The two behind him, instead, wore full plate armor and helmets that left not a single bit of skin exposed. The visors, though, were open, letting anyone in the room see what was under the armor. It would have been more impressive if there weren’t just a [King] and his [Jester] in the room.
"Good morning, envoys of the Goblin Kingdom. I welcome you to the Kingdom of Decora. I hope your travels through my lands were uneventful, even in these trying times."
The goblin in front nodded his head.
"I would like to ask for forgiveness for the… surprise call. But we believed time was of the essence, and you don’t have much. My name is Cremrion Nevres. You may call me Crem, [King] Alban."
"I welcome you and your companions, Cremren Nevres. Since you’ve kindly offered that I call you by this nickname, you may drop the honorifics."
The goblin looked up from his small bow and smiled, flashing his teeth slightly.

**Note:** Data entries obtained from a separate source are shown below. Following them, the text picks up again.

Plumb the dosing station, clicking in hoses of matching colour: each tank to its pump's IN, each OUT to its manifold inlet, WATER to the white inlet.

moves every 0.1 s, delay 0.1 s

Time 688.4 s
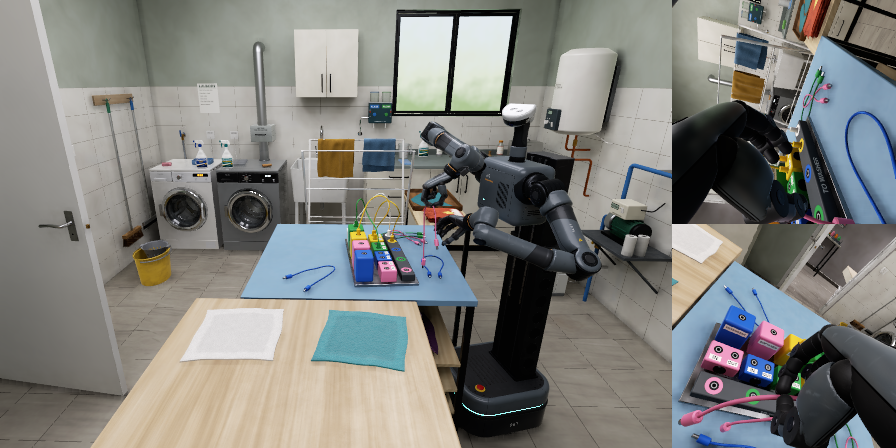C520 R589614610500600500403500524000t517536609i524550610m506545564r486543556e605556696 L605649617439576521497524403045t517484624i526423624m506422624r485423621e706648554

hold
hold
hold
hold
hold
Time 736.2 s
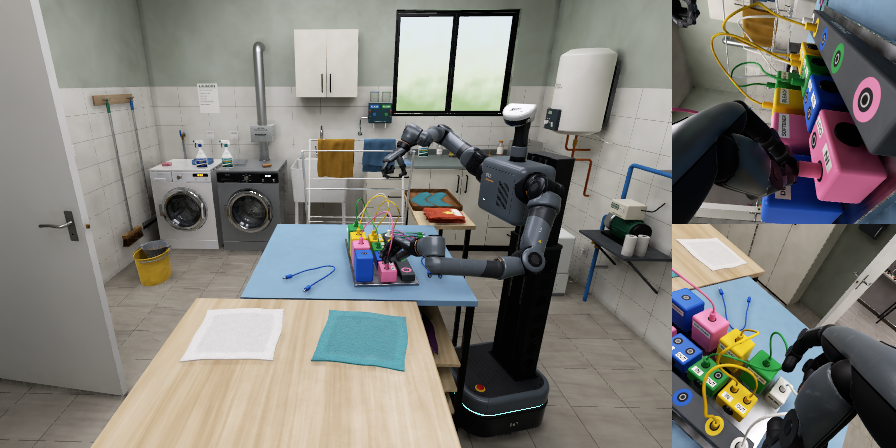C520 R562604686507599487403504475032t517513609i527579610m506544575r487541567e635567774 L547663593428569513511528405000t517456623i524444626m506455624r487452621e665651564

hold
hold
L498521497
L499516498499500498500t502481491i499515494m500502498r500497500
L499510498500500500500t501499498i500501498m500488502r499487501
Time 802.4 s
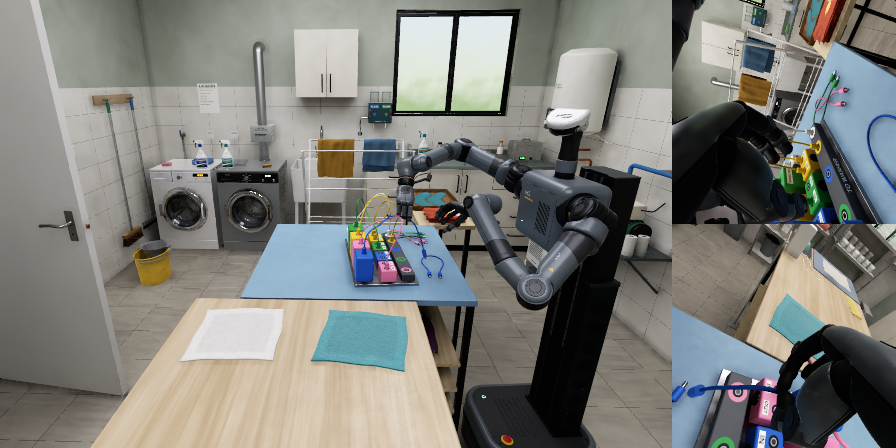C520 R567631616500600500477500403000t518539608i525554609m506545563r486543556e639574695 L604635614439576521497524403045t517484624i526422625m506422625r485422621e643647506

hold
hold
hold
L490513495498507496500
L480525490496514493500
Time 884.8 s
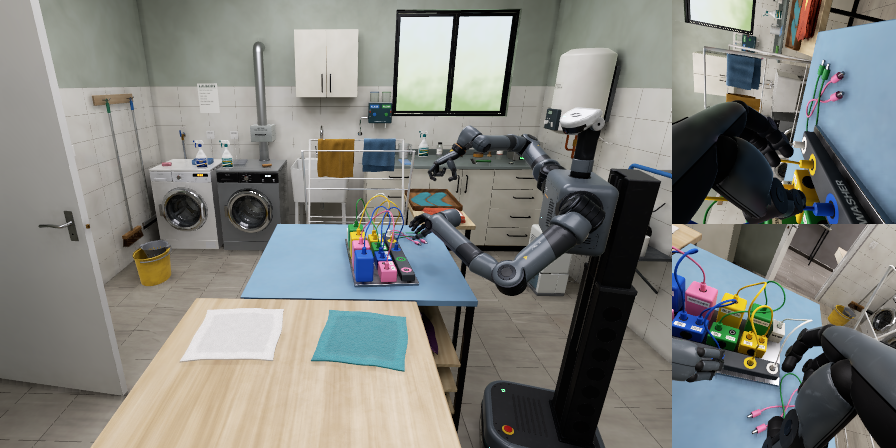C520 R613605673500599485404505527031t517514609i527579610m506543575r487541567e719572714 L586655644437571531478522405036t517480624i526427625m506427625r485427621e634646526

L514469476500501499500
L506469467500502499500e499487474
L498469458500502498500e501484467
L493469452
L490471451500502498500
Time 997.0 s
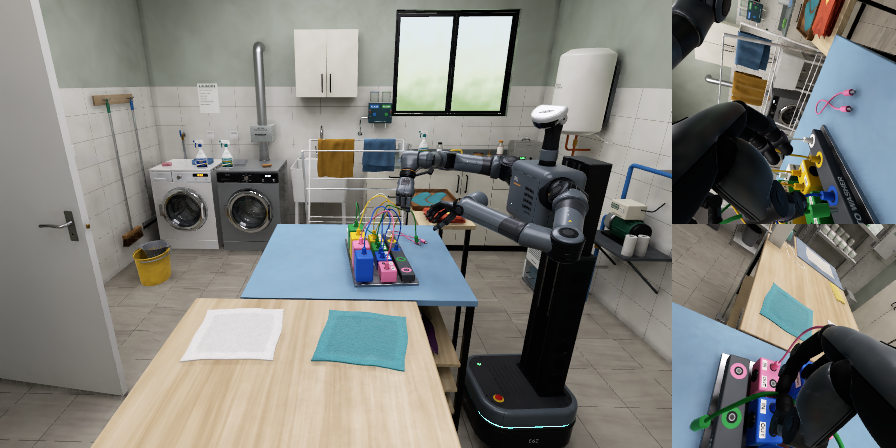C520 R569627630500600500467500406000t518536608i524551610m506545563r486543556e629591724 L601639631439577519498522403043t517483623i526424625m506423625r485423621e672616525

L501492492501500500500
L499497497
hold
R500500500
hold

"You seem like a no-nonsense man, Alban, so let us skip to the reason I have been sent here. We have noticed your country is at war. We have also noticed that, as of now, your young country hasn’t made a deal with any of the churches of the Gods. You seem to have refused every single one of them. Why is that?"
Alban shrugged:
"They offered assistance and power in the form of trained [Paladins], high level at that, but their conditions were quite unacceptable. Representatives in the war councils? Presence in the kingdom’s politics? Freedom of movement for the College of Memoirs? Too much power to them in the long term, for a small short term benefit."
Crem nodded.
"A good assessment. One that not many make. Most just accept the deal when it is proposed during times of war. Yet, now, your troops are helpless against the endless faith of those zealots. A [Mage]’s mana can and will end, their blind belief won’t."
"That is, indeed, the situation. Have you come here to make me face that reality? Because I have already done so."

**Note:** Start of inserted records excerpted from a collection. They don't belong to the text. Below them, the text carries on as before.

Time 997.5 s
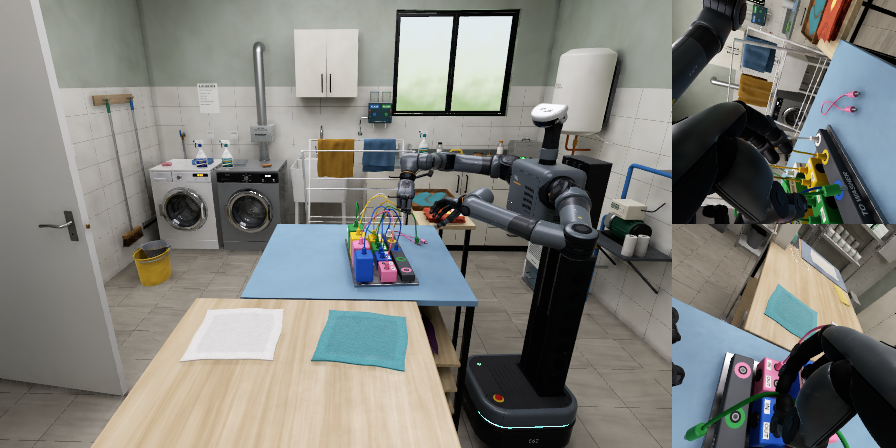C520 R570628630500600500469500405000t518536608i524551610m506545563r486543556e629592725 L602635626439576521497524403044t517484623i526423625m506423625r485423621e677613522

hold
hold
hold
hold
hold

"No, Alban. I have come with a proposal. A helping hand, to take you out of this pit of quicksand you’re sinking in."
Alban stared at the goblin for a short while. Then nodded slightly.
"Go on."
"A deal, signed in my presence as envoy of the Kingdom of Goblins, forced over both parties by my Skills and the Goblin King’s own. A pact of mutual help. We shall come for you in these trying times, and you will do the same when someone inevitably attacks us again. We will also give you a few units of our own [Paladins] to help balance the situation and, if need be, a few of our [Strategists]. At the same time, you will allow us to build temples in honor of the God of Dreams and Impossibilities under whose aegis we managed to win our freedom. Only that. No presence in war councils, politics, or such. Merely a reminder of who came in your time of need."
It seemed to good to be real.
Yet his Skills didn’t detect any lie or secondary goal. Only a genuine desire to help.
"Why me?" he simply asked.
The goblin’s smile became just a tad larger.
"Have you any [Diviners] in your court, Alban? Or a [Soothsayer]? Elders, even a two bit [Tea Leaves Reader] should be enough. A new age is coming. An era of change even greater than the Era of Hunts thousands of years ago. And you, Alban, seem like someone capable of change, of accepting and bringing it. We’d like the Era to change faster, and your death would probably make things more difficult."
That was it. Their reason. It was so simple and improbable Alban nearly laughed. Who trusted [Diviners]?
Yet these goblins did, and whether their beliefs were right or wrong, they were offering to help. And that was all he needed to raise himself from the throne, shake the [Diplomat] goblin’s hand, and leave the throne room to discuss things in detail.
So, the [Jester] was the only one left in the throne room. Overlooked. But that was alright. He wasn’t putting on a show, so there was no need for him to be noticed.
He walked behind the throne, and stared out of the grand window. Out and away, towards distant mountains and battlefields.
And all the while, his thoughts kept saying only this:
I’m glad the Brothers Two were dressed in white.